Due to growing demand, the center is expanding its footprint. To augment its services at the Roseville facility, the WRC purchased a 22-acre site in Grant where it plans to build a long-term rehabilitation facility. With a $5 million lead gift from a longtime donor, the WRC will soon begin a multiyear capital campaign to raise the remaining $8 million needed to build the energy-efficient facility.
“Wild animals need appropriate outdoor caging for the final stage of rehabilitation,” Vogel says. “The new facility will allow us to meet current demands for services and leave room to grow over the next 10 years, while providing critical rehabilitation space for the patients.”
Suffering and Survival. Veterinarians do a hands-on examination of every patient brought to the WRC. As veterinarian Amanda “Rappy” Rappaport examines the mourning dove in the treatment room, she detects a tear in the bird’s crop, a pouch on the front of the neck for storing food and producing milk, which is much more concerning to her than an injured wing.
“Unfortunately, that crop doesn’t look good and healthy, which is more of a problem because that’s very difficult to heal,” she says.
In the end, she decides to humanely euthanize the bird because of its many injuries. Window strikes, like the one the mourning dove suffered, have about a 78 percent mortality rate, says Vogel, and the U.S. Fish and Wildlife Service estimates they kill more than 1 billion birds annually. The WRC sees more than 300 birds injured by window strikes every year.

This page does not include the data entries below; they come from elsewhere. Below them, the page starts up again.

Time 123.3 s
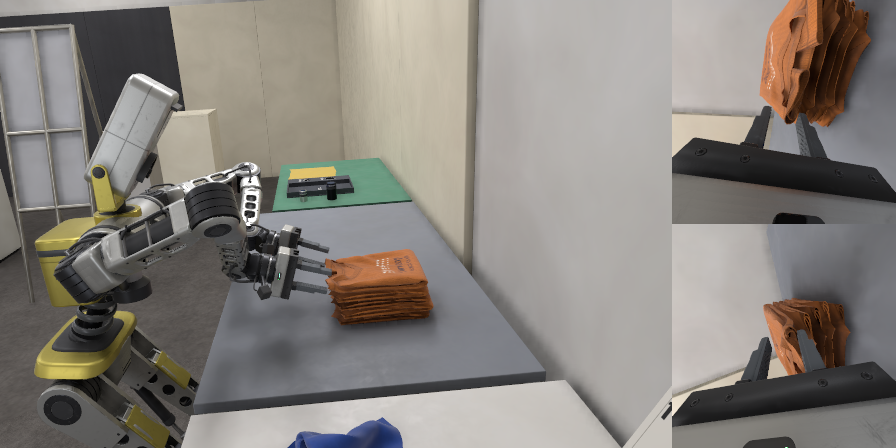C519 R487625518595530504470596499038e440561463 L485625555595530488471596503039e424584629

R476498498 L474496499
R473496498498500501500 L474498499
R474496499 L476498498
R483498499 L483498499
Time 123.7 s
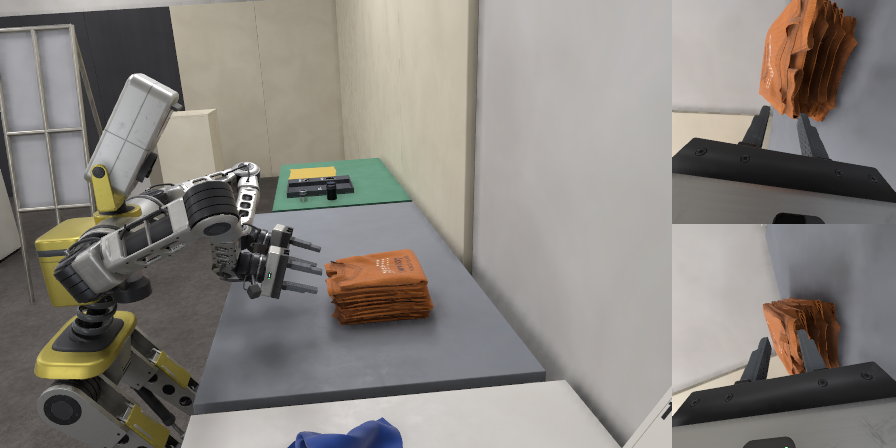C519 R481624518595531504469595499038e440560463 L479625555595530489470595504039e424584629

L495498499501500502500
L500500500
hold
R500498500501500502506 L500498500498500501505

Rappaport checks on an American white pelican rehabbing after being shot and then examines a red fox kit that appears to be blind. Meanwhile, senior veterinarian Agnes Hutchinson, who like many other full-time staffers started at the WRC as a volunteer, examines baby rabbits. She brushes different colored nail polish on the ears of each little bunny to distinguish it from its littermates.
Hutchinson thrives in the fast-paced unpredictability and “craziness” of it all. She enjoys being creative and “MacGyvering” things in certain situations. Recently, she performed a life-saving surgery on a female bat that was pregnant with two pups. While in care, the bat gave birth to the first pup but had complications with the second. Hutchinson performed a procedure to remove it, saving the mom’s life. The mom and surviving pup were released after rehabilitation.
Hutchinson is often surprised at how much an animal can endure and still survive.
“When people ask me, ‘Should I bring this turtle in? It’s completely broken apart,’ I say, ‘Yes, it’s probably still alive.’ They’re dinosaurs. What we can do to help turtles and other animals and bring them back, it’s amazing.”
Despite their skills and resources, they can’t heal every animal. Sometimes euthanasia is the best solution.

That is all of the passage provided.